Charner had been sent out to the Far East for the war with China, and had not expected to be required to fight a campaign in Cochinchina as well. Believing that he had broken Vietnamese resistance with his victories at Ky Hoa and Mỹ Tho, he asked to return to France in the summer of 1861. Rear Admiral Louis Adolphe Bonard (1805–67), appointed as his successor by an imperial decree of 8 August 1861, arrived in Saigon on 27 November and assumed his duties on 30 November.

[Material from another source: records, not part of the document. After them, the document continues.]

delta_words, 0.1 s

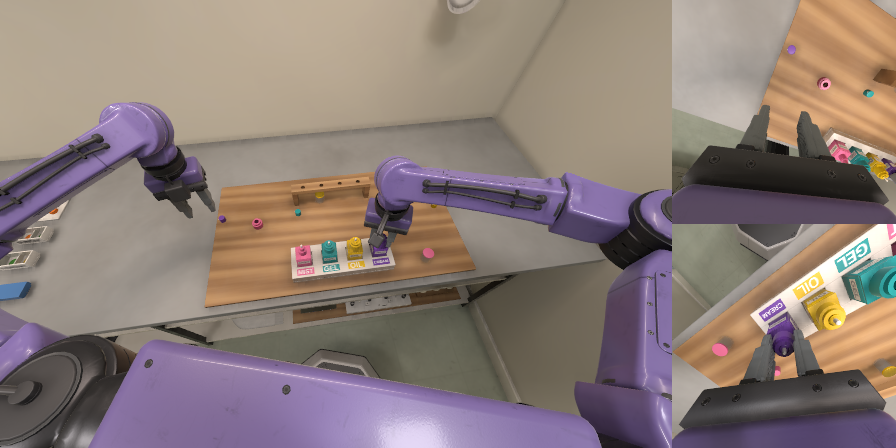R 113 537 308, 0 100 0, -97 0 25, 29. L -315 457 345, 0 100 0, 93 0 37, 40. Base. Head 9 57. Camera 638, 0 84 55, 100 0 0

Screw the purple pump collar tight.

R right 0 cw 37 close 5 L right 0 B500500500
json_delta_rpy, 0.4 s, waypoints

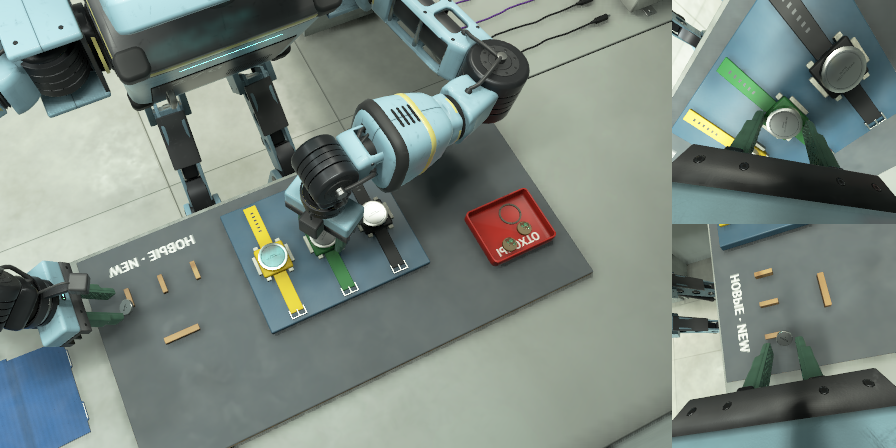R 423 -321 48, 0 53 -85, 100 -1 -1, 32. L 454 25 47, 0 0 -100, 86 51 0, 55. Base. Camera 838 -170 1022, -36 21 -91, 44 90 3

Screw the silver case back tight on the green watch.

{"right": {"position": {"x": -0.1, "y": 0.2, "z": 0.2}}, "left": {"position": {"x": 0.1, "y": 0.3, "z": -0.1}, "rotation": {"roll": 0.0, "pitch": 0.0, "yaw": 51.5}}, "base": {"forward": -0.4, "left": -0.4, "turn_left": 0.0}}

Bonard's arrival coincided with an upsurge in Vietnamese guerrilla activity against the French fomented by the government at Hue, which placed a bounty on the heads of both Frenchmen and Vietnamese in their service. Bands of insurgents attacked Tây Ninh and Tran Bang, and in one particularly galling incident the French lost one of their small warships. A band of Vietnamese mounted a hit-and-run attack on the French lorcha Espérance during the absence of her captain, enseigne de vaisseau Parfait, and lured the French vessel into an ambush. Her crew of 17 Frenchmen and Filipinos were overpowered and killed, and the insurgents burned the vessel. Bonard decided that an exemplary reprisal was required. A fortnight after his arrival in Saigon, after receiving an unsatisfactory response to an ultimatum he had sent to the Vietnamese governor Nguyen Ba Nghi, he mounted a major campaign to occupy the province of Biên Hòa.

== The capture ==
The following account of the capture of Biên Hòa was given by the French historian A. Thomazi:
"The Annamese had established defence works on all the routes leading to Biên Hòa. They had built an entrenched camp held by 3,000 men at My Hoa, midway between Biên Hòa and Saigon, and obstructed the course of the Donnai with nine solid barrages and a stockade. The admiral decided to attack simultaneously by land and water. He ordered the detached posts to remain on the defensive and to concentrate all disposable forces before Saigon. All being ready, and an ultimatum issued on 13 December going unanswered, the columns set off at daybreak on 14 December. The first column, commanded by chef de bataillon Comte and consisting of two companies of chasseurs à pied, 100 Spaniards and 50 horsemen with four mortars, made for Gò Công, which it captured at 7.30 a.m. A second column, consisting of 100 Spaniards and a battalion of marine infantry with two cannon, under the orders of Lieutenant-Colonel Domenech Diego, placed itself before the camp of My Hao. At the same time capitaine de vaisseau Lebris, with two companies of sailors, advanced on the Donnai, taking in reverse the batteries on the right bank. Finally, a flotilla of armed launches, having followed the creeks as far as Rach Gò Công, cannonnaded the works which were also bombarding the gunboats anchored in the Donnai under the orders of lieutenant de vaisseau Harel of Avalanche. The forts replied energetically, and the gunboat Alarme was hit by 54 balls and had her main mast nearly destroyed. But once the defenders saw themselves threatened by a land attack, they hastily evacuated the forts, one of which blew up and the others were occupied. The sailors toiled throughout the night to demolish the barrages, while the naval hydrographer Manen sounded the passes. The first obstacles having been destroyed, the two infantry columns joined hands in front of the camp of My Hoa on 15 December. The marine infantry attacked the enemy's centre, while the chasseurs menaced his right and the Spaniards his left, and the cavalry made a turning movement to cut off his retreat. The Annamese panicked and took to flight. Admiral Bonard, aboard the dispatch vessel Ondine, ascended the river and exchanged cannon shots with the citadel. On 16 December the troops crossed the Donnai and occupied Biên Hòa, which the Annamese soldiers had evacuated, but not before burning alive numerous Christian prisoners. We took there 48 cannons and 15 armed junks. The operation cost us only 2 men dead and several wounded."